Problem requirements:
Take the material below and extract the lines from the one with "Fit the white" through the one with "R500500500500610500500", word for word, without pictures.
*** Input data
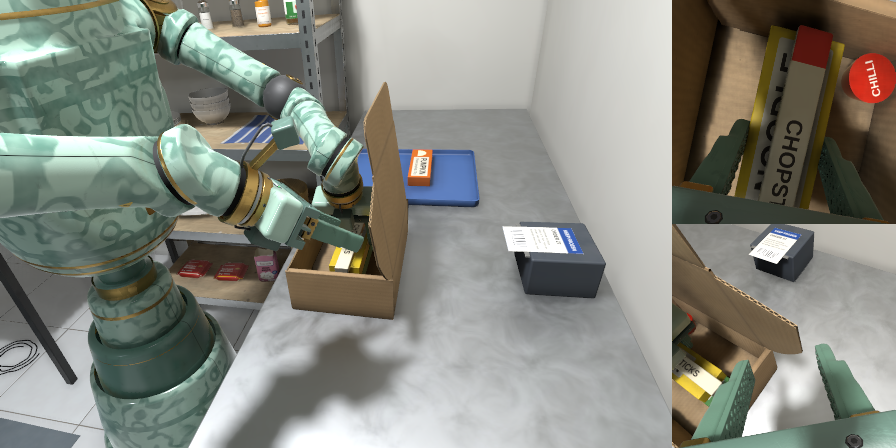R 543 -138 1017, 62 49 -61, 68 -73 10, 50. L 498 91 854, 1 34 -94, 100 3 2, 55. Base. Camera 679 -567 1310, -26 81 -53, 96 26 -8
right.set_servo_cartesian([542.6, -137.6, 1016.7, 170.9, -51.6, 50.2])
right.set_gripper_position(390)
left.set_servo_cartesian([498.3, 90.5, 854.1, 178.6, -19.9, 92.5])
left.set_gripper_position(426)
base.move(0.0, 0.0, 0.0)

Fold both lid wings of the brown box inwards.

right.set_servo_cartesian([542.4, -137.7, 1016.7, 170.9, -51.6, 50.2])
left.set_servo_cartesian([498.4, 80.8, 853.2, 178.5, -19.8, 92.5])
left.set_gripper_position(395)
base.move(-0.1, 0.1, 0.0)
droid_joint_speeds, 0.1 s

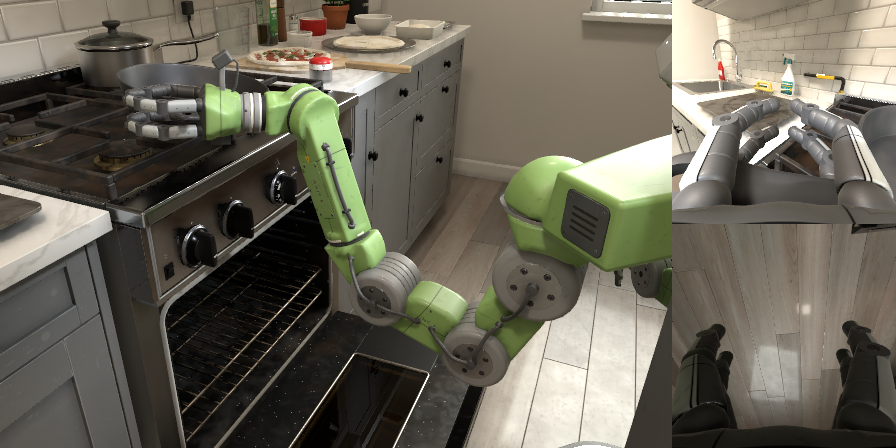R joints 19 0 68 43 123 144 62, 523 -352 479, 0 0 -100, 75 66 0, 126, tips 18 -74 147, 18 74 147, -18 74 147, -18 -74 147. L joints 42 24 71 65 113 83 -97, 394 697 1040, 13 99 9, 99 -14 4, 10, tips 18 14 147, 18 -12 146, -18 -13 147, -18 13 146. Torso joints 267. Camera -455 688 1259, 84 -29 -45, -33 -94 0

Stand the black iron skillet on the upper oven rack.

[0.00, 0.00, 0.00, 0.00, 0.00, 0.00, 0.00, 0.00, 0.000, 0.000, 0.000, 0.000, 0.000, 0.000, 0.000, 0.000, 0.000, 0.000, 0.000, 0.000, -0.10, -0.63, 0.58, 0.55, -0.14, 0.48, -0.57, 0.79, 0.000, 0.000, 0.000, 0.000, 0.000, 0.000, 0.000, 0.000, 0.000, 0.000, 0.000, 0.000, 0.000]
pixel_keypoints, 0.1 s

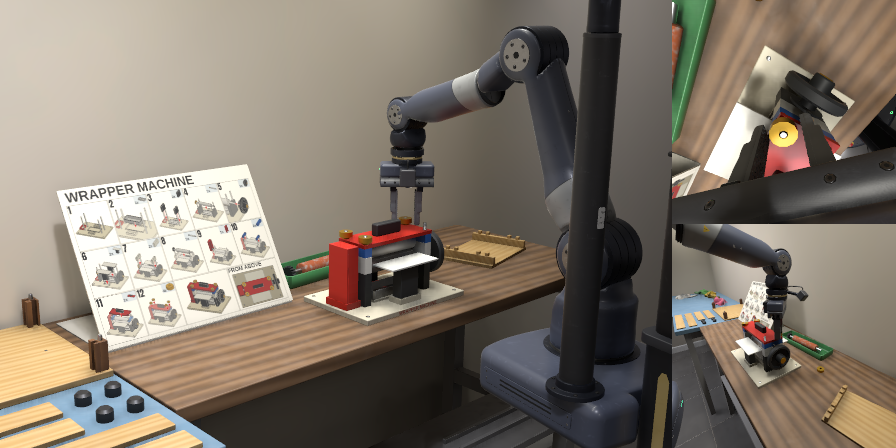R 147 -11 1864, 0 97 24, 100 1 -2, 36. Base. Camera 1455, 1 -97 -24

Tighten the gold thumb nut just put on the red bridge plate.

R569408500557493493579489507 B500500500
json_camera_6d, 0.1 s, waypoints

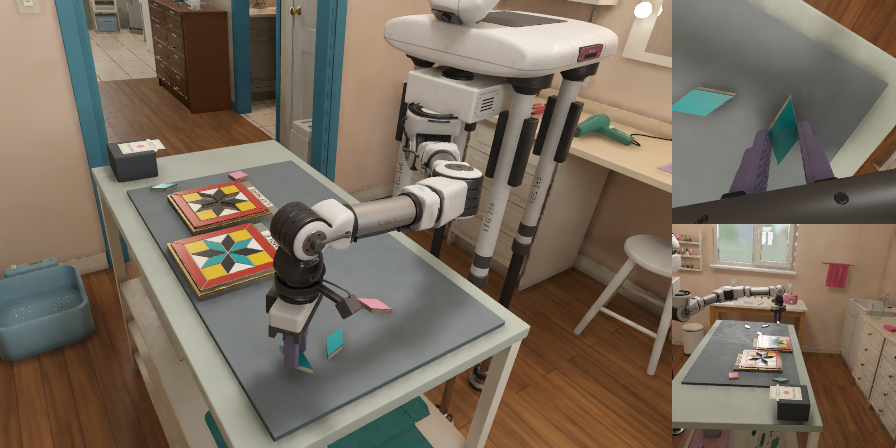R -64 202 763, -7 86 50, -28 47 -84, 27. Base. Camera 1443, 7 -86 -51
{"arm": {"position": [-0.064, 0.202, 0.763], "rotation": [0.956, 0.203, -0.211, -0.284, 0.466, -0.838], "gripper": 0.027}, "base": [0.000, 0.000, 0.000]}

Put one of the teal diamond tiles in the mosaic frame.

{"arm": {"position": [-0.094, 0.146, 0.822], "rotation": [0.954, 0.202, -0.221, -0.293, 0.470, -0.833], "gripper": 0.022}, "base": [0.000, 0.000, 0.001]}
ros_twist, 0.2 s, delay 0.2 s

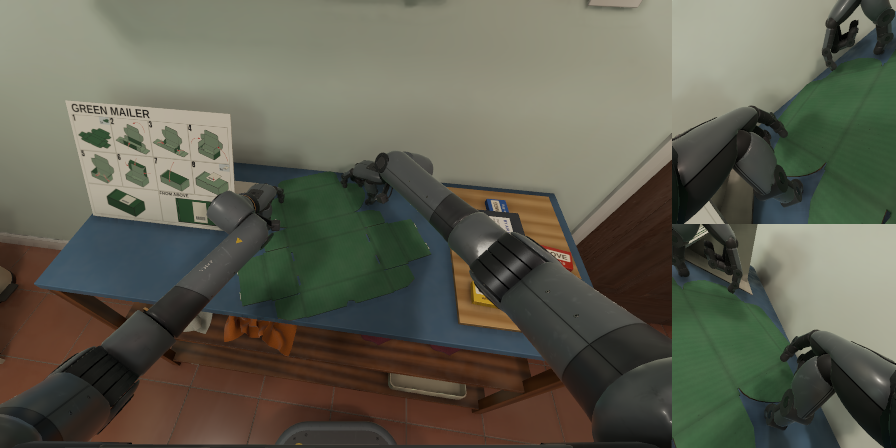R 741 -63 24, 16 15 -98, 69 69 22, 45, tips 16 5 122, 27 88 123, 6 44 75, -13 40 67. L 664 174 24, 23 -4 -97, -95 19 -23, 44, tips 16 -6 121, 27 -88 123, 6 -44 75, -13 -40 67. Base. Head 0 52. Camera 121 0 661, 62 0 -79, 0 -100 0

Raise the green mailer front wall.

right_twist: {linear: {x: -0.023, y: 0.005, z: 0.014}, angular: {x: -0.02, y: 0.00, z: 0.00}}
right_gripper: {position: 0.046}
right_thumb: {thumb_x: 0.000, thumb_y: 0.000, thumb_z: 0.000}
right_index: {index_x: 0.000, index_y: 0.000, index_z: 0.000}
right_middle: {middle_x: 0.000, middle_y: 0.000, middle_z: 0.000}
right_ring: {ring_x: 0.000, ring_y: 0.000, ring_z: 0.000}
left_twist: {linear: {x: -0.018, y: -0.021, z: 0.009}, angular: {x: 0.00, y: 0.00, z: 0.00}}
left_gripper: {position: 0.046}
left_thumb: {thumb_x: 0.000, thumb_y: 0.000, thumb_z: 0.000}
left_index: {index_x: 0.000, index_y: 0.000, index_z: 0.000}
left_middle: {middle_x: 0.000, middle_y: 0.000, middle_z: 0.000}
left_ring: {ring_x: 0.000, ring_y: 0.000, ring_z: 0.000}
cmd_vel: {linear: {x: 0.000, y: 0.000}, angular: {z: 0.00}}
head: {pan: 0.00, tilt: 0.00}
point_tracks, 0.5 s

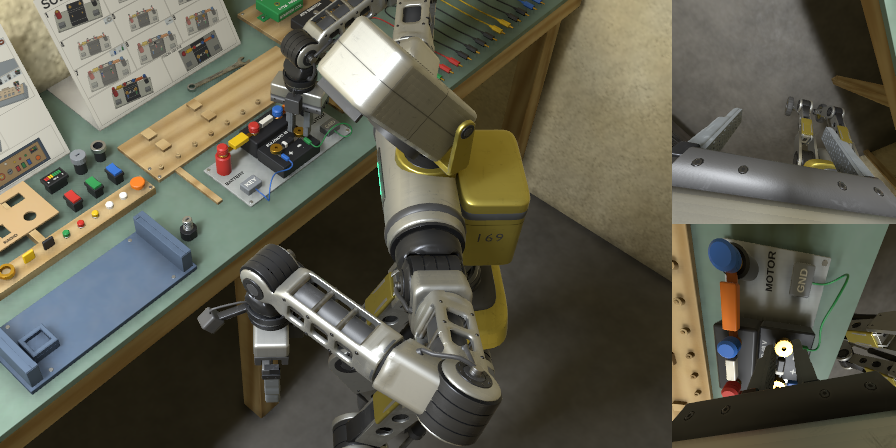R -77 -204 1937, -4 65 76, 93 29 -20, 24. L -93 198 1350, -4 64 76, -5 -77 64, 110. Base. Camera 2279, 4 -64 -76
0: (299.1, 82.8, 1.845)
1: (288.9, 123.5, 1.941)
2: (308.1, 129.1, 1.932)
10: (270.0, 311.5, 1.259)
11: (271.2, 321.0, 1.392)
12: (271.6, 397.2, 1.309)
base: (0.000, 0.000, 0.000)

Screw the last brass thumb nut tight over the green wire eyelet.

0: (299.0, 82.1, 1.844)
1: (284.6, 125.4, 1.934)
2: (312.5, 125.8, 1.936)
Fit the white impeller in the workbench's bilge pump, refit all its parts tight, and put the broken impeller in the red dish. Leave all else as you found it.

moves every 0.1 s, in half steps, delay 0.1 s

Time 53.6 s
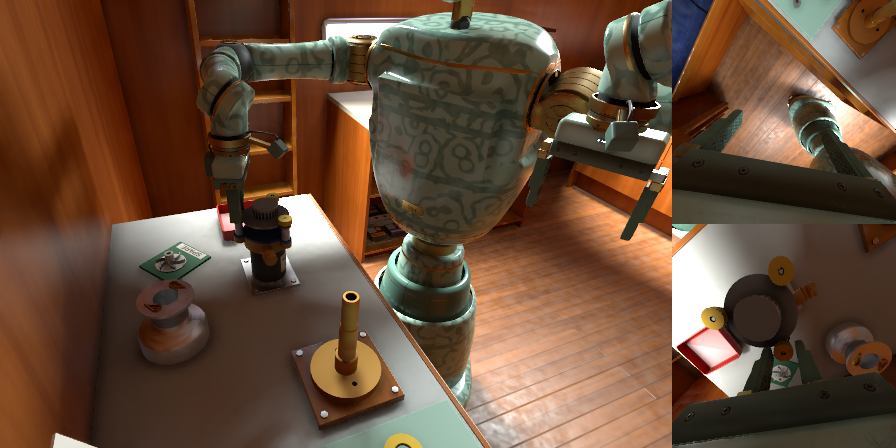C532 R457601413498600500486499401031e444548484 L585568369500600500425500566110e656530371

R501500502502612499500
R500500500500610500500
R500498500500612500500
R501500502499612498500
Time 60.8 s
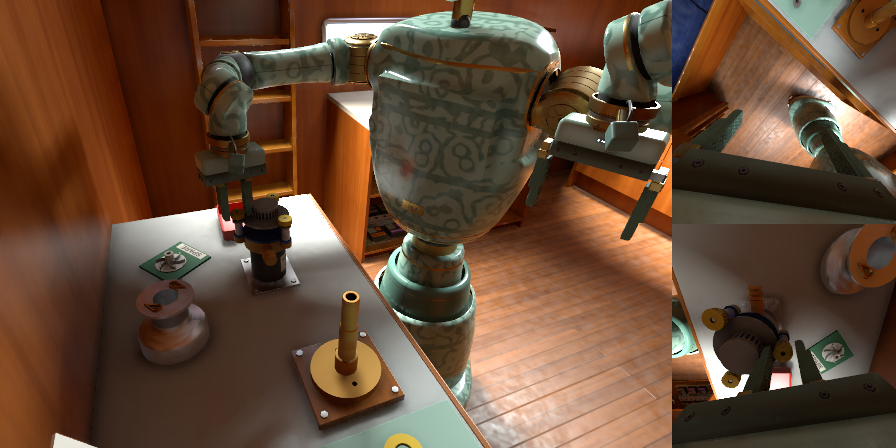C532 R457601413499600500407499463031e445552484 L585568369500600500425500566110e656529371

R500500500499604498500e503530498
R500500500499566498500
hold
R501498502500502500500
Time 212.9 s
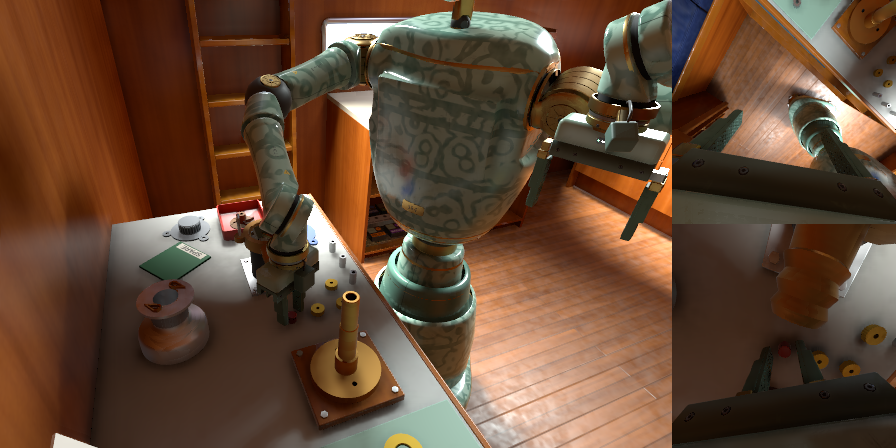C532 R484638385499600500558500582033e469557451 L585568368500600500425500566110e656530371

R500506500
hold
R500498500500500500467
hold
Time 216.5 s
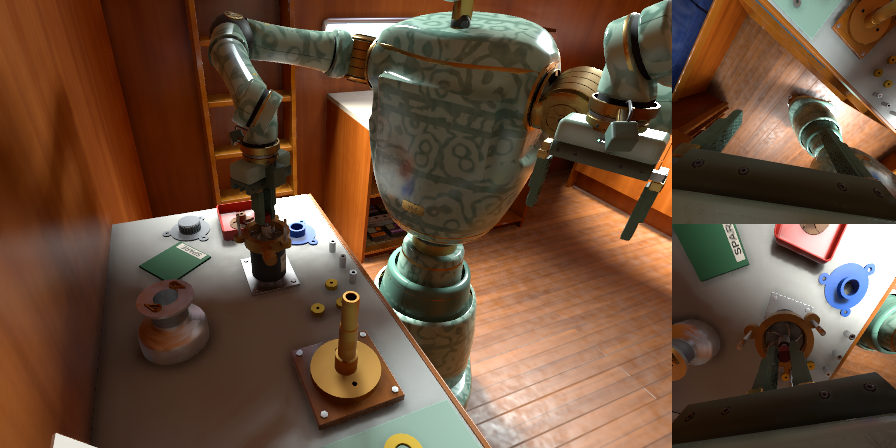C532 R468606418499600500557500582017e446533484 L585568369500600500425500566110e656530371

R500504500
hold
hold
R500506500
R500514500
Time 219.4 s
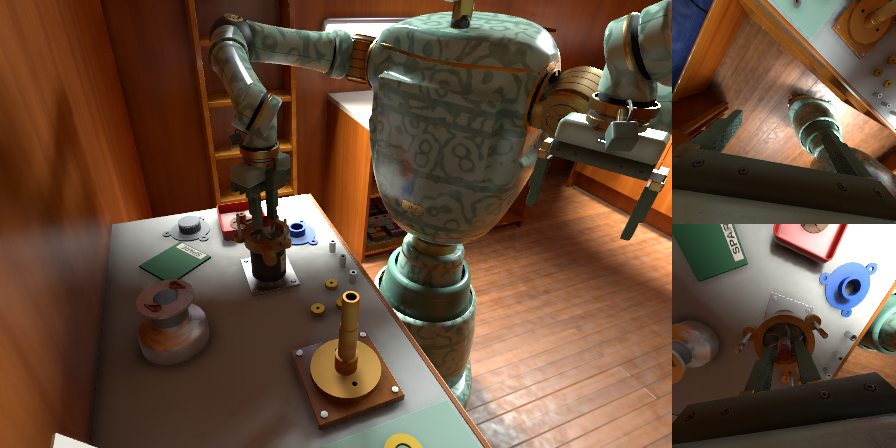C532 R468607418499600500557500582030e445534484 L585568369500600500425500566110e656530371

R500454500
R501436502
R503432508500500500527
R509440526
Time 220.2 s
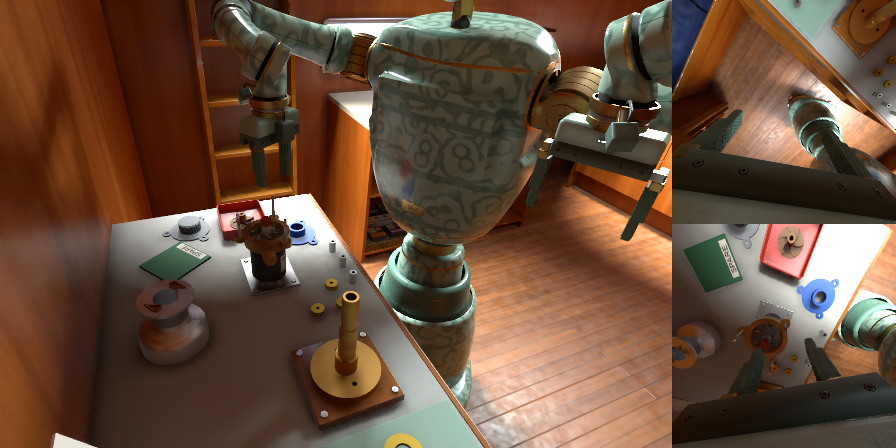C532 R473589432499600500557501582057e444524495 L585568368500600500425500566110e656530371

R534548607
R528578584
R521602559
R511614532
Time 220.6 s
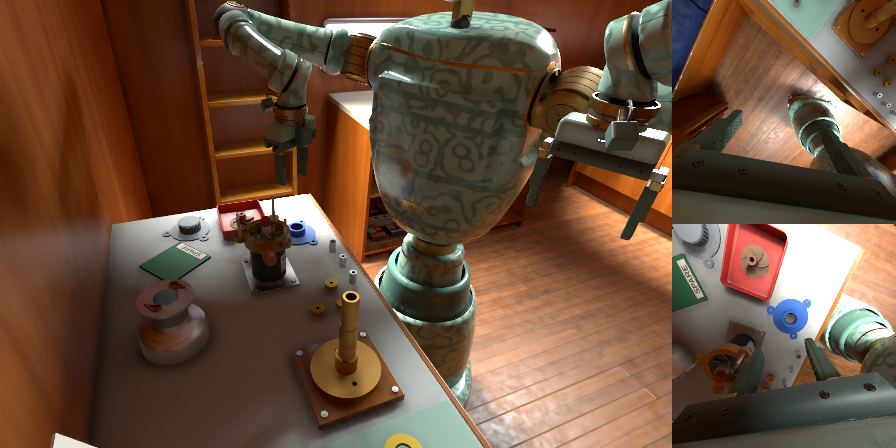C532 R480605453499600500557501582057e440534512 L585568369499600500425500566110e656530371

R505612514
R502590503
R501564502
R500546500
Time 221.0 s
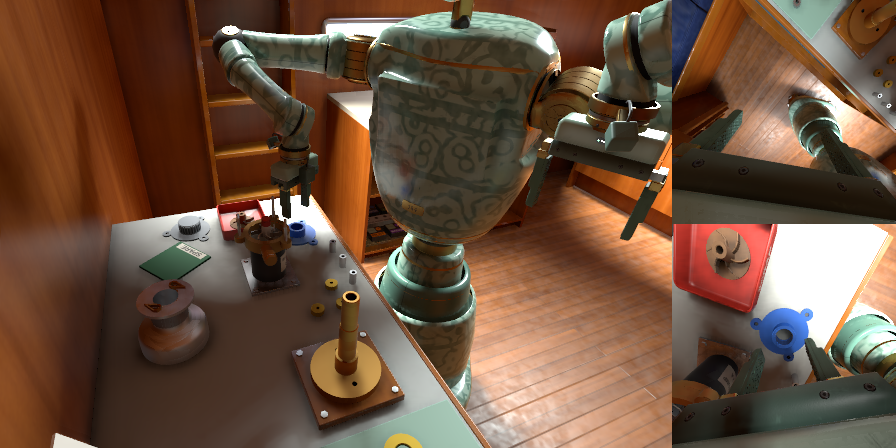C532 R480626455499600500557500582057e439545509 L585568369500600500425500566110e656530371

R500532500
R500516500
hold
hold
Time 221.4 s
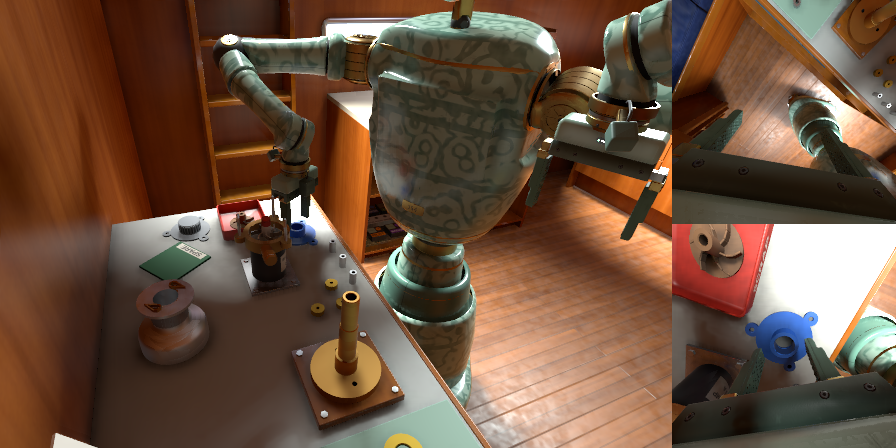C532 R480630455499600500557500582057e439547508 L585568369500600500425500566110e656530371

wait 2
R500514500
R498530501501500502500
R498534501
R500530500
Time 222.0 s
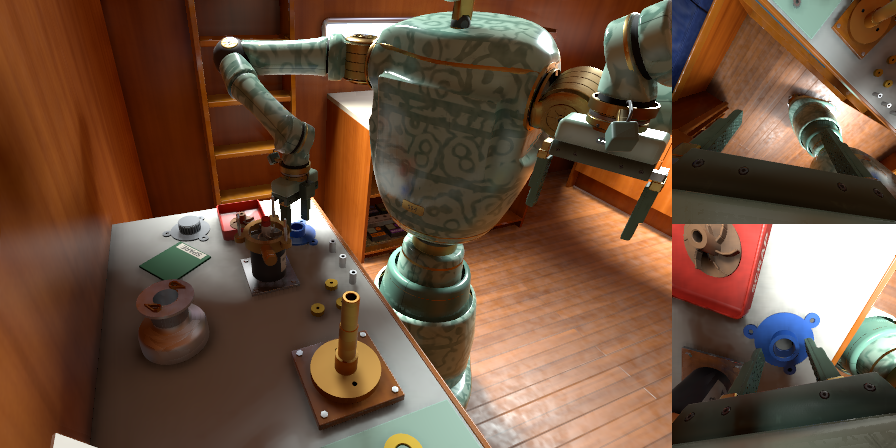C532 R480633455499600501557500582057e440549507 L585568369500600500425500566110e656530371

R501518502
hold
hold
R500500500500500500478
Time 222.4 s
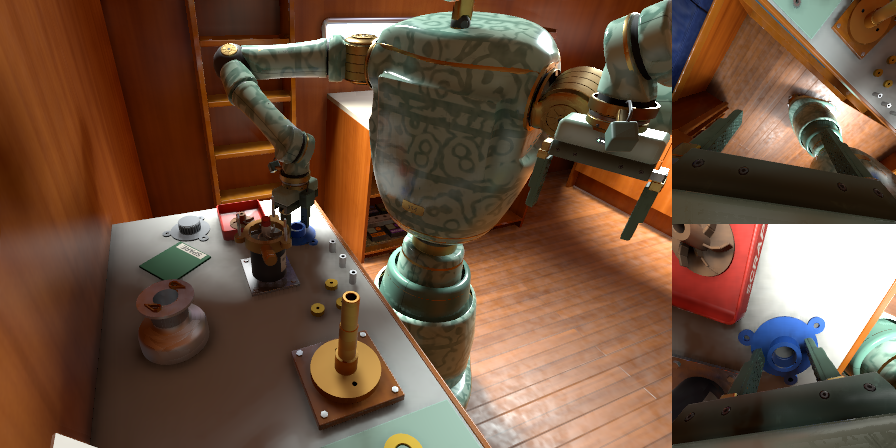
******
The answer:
Fit the white impeller in the workbench's bilge pump, refit all its parts tight, and put the broken impeller in the red dish. Leave all else as you found it.

moves every 0.1 s, in half steps, delay 0.1 s

Time 53.6 s
C532 R457601413498600500486499401031e444548484 L585568369500600500425500566110e656530371

R501500502502612499500
R500500500500610500500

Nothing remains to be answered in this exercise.